Documentation of OCND2 modification of ICE3/ICE4 microphysics in AROME

Introduction

This option was implemented in ICE3/ICE4 microphysics in 2014 in order to improve the performance of the HARMONIE-AROME model configuration in Winter over the Arctic/Subarctic region. Errors corrected were mainly for missing low clouds in moderately cold conditions, an excess of ice clouds in the case of severe cold weather and an excess of cirrus clouds.

Implementation in CY46 - switching on the parameterisation

To use the parameterisation go to nam/harmonie_namelists.pm and set LOCND2 = .TRUE. in the namparar namelist.

About the Code

In CY46, there are two coding versions of ICE3/ICE4 - rain_ice_old.F90 and rain_ice.F90. The variable CMICRO determines which is used, OLD3 for rain_ice_old.F90 and ICE3 for rain_ice.F90. The structure of the code differs between these versions, and since the time stepping procedure is different, the result differs too. But the content of the modification for OCND2 is the same in both versions. The modifications can be be found by searching for

IF(OCND2) THEN \
    --- new code ---\
ENDIF

The main OCDN2 modifications are

Tuning factors for reducing the rate of deposition/evaporation of snow and graupel. See code block “1.2 COMPUTE SOME CONSTANT PARAMETERS” in rain_ice_old.F90 or in ice4_slow.F90. The tuning factors are then used later in rain_ice_old.F90, see code block “3.4.3 compute the deposition on rs: RVDEPS" for snow and in “3.4.6 compute the deposition on rg: RVDEPG” for graupel. In the rain_ice.F90 framework it is all done in the routine ice4_slow.F90. More information about the tuning parameters is included later in this documentation.
Mask to limit computation: Set by tuning parameters in the code block “1.2 COMPUTE SOME CONSTANT PARAMETERS“ in rain_ice_old.F90 or in aro_rain_ice.F90 within the rain_ice.F90 framework.
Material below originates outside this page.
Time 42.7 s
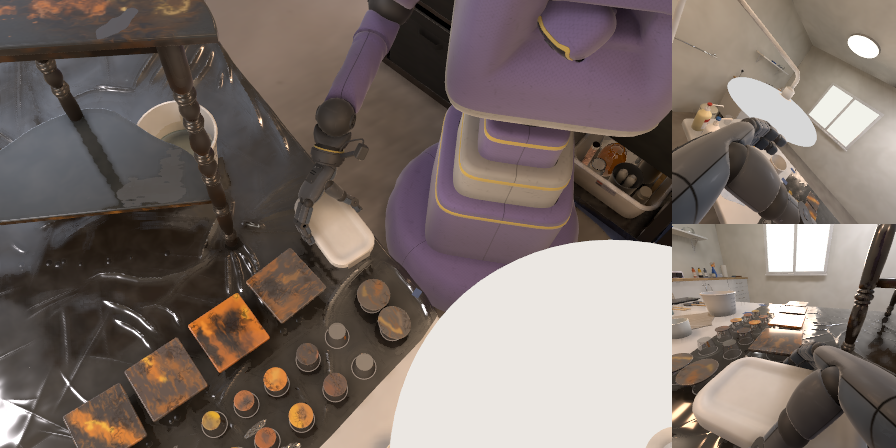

For OCND2=FALSE the limits are hard-coded.
The cloud ice crystal concentration: Modified with OCND2, see code block “3.1.1 compute the cloud ice concentration” in rain_ice_old or ice4_nucleation.F90 within the rain_ice.F90 framework.
Turn large cloud ice crystals into snow: See code block “3.4.5 B:” in rain_ice_old.F90 or ice4_fast_si.F90 within the rain_ice.F90 framework.
Omit collision between snow and graupel since the effect in nature is very small and thus better to omit and speed up the computation a little. See code block “6.2.5” in rain_ice_old.F90 or ice4_fast_rg.F90 respectively
Sub grid-scale calculation of deposition/evaporation of cloud ice. See code block “7.2 Bergeron-Findeisen effect: RCBERI” in rain_ice_old.F90 or ice4_fast_si.F90 for the rain_ice.F90 set up.
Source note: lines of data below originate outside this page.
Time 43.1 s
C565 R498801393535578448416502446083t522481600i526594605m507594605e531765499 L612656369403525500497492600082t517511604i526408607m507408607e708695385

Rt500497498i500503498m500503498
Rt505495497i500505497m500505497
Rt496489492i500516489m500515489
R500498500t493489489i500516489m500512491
There is also an important difference in condensation.F90: With OCND2, only liquid cloud water is handled within the statistical cloud scheme, not both ice and water as is the case with OCND2=F. With OCND2=F, the total cloud cover is calculated directly from the statistical cloud scheme. With OCND2=T, the total cloud cover is calculated as a sum of a liquid part, which is basically just the cloud cover from the statistical cloud scheme and an ice part which is based on the relative humidity with respect to ice and on the content of solid water species.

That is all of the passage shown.